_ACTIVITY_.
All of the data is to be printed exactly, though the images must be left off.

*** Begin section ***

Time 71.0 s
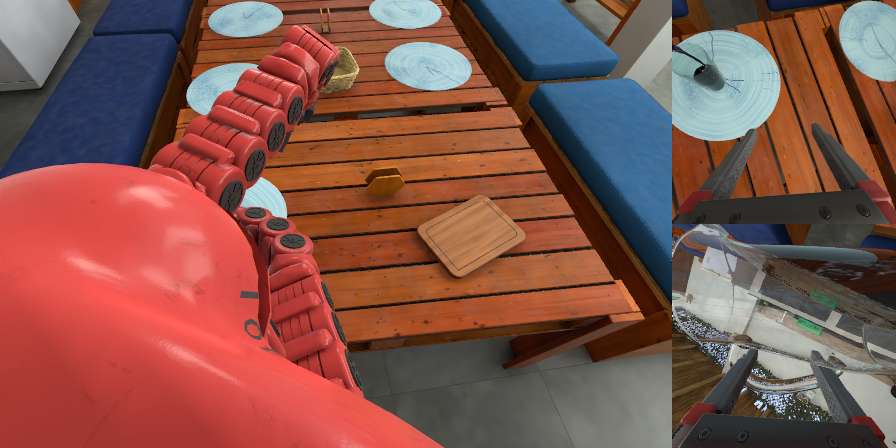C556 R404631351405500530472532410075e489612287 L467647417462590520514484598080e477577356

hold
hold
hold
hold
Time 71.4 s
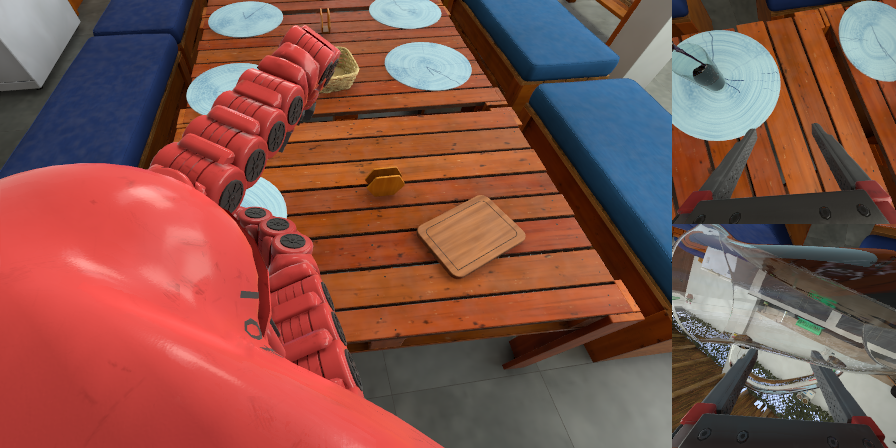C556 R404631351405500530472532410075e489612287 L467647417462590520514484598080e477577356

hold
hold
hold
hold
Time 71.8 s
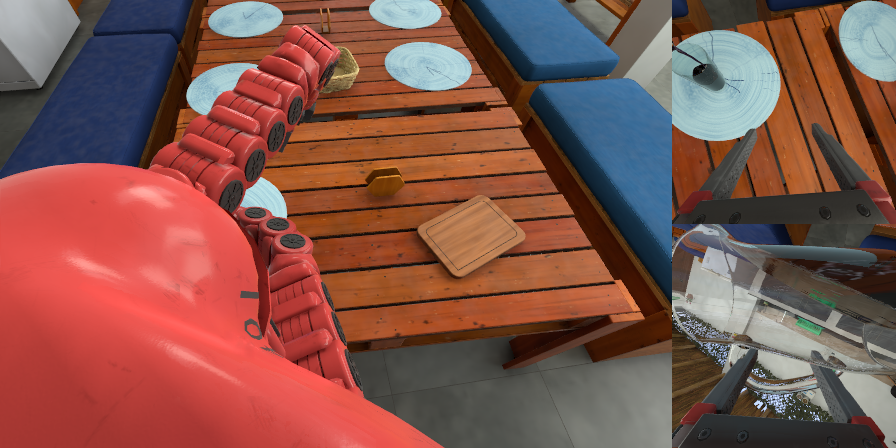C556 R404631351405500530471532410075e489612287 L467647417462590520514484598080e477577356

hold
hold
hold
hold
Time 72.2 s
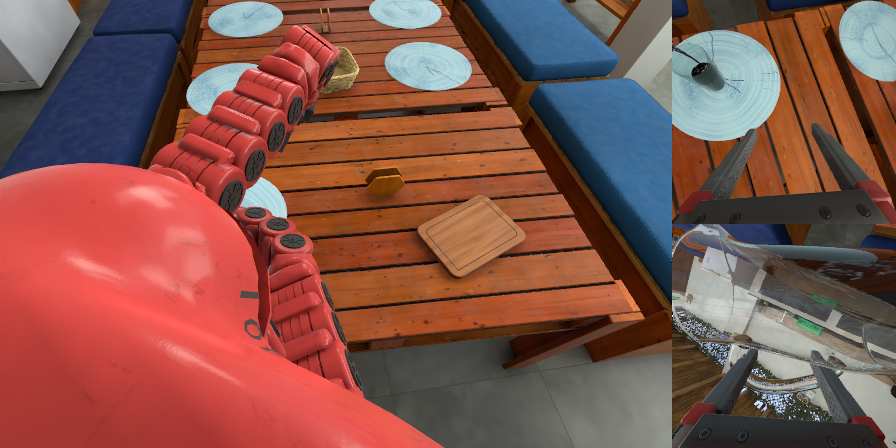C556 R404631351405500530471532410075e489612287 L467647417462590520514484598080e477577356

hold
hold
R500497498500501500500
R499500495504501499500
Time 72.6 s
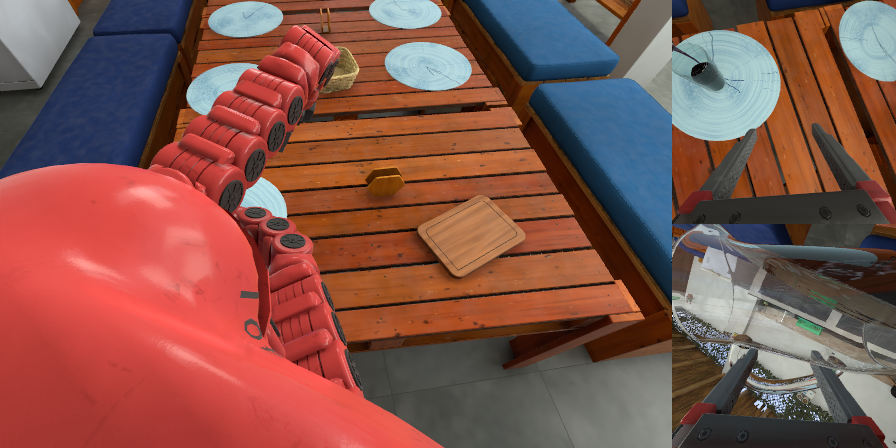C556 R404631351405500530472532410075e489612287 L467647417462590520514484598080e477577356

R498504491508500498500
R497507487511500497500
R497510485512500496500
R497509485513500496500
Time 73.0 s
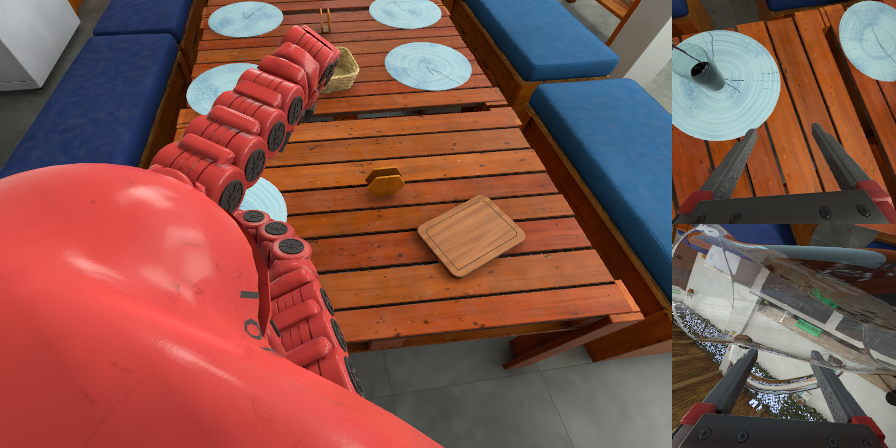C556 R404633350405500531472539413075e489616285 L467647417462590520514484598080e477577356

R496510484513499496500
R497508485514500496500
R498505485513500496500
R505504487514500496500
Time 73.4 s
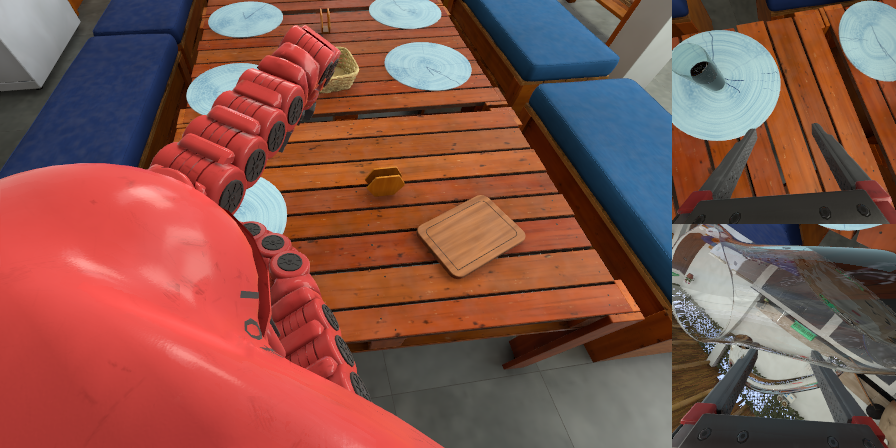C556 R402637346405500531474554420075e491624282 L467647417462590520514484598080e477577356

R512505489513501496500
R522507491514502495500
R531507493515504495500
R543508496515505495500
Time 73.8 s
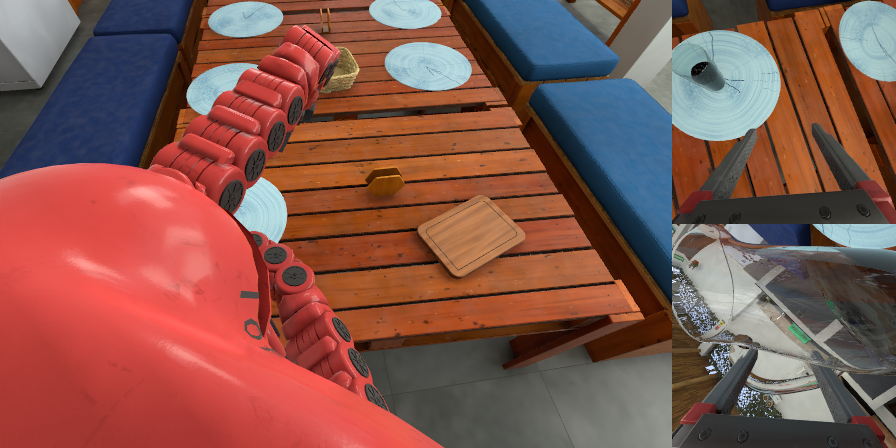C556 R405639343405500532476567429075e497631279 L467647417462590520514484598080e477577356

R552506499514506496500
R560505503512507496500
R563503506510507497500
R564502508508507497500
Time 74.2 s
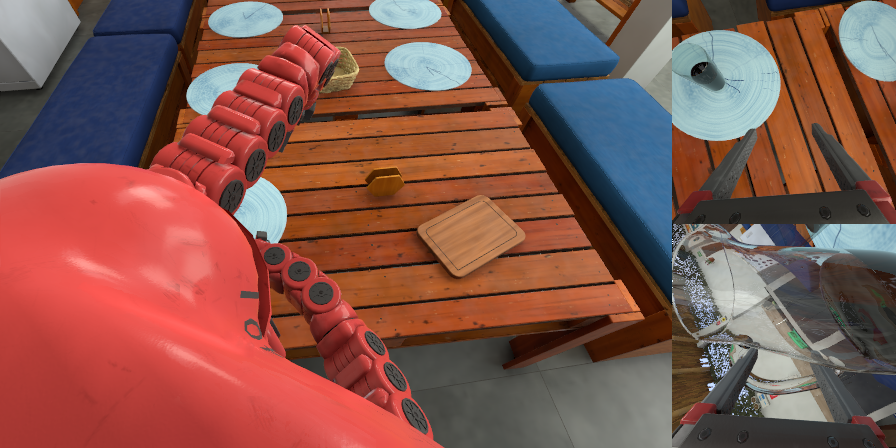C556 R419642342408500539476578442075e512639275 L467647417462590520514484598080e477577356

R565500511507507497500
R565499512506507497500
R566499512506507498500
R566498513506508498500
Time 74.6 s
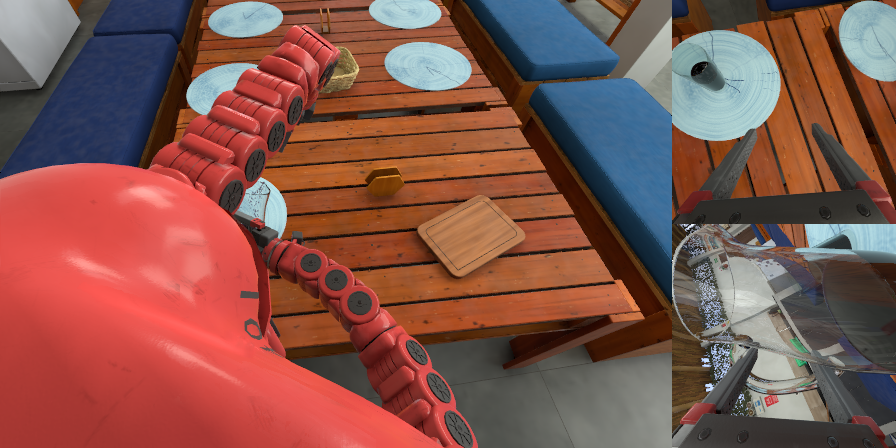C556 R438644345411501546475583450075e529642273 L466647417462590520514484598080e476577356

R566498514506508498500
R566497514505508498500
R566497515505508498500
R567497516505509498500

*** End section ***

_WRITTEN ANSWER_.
Time 71.0 s
C556 R404631351405500530472532410075e489612287 L467647417462590520514484598080e477577356

hold
hold
hold
hold
Time 71.4 s
C556 R404631351405500530472532410075e489612287 L467647417462590520514484598080e477577356

hold
hold
hold
hold
Time 71.8 s
C556 R404631351405500530471532410075e489612287 L467647417462590520514484598080e477577356

hold
hold
hold
hold
Time 72.2 s
C556 R404631351405500530471532410075e489612287 L467647417462590520514484598080e477577356

hold
hold
R500497498500501500500
R499500495504501499500
Time 72.6 s
C556 R404631351405500530472532410075e489612287 L467647417462590520514484598080e477577356

R498504491508500498500
R497507487511500497500
R497510485512500496500
R497509485513500496500
Time 73.0 s
C556 R404633350405500531472539413075e489616285 L467647417462590520514484598080e477577356

R496510484513499496500
R497508485514500496500
R498505485513500496500
R505504487514500496500
Time 73.4 s
C556 R402637346405500531474554420075e491624282 L467647417462590520514484598080e477577356

R512505489513501496500
R522507491514502495500
R531507493515504495500
R543508496515505495500
Time 73.8 s
C556 R405639343405500532476567429075e497631279 L467647417462590520514484598080e477577356

R552506499514506496500
R560505503512507496500
R563503506510507497500
R564502508508507497500
Time 74.2 s
C556 R419642342408500539476578442075e512639275 L467647417462590520514484598080e477577356

R565500511507507497500
R565499512506507497500
R566499512506507498500
R566498513506508498500
Time 74.6 s
C556 R438644345411501546475583450075e529642273 L466647417462590520514484598080e476577356

R566498514506508498500
R566497514505508498500
R566497515505508498500
R567497516505509498500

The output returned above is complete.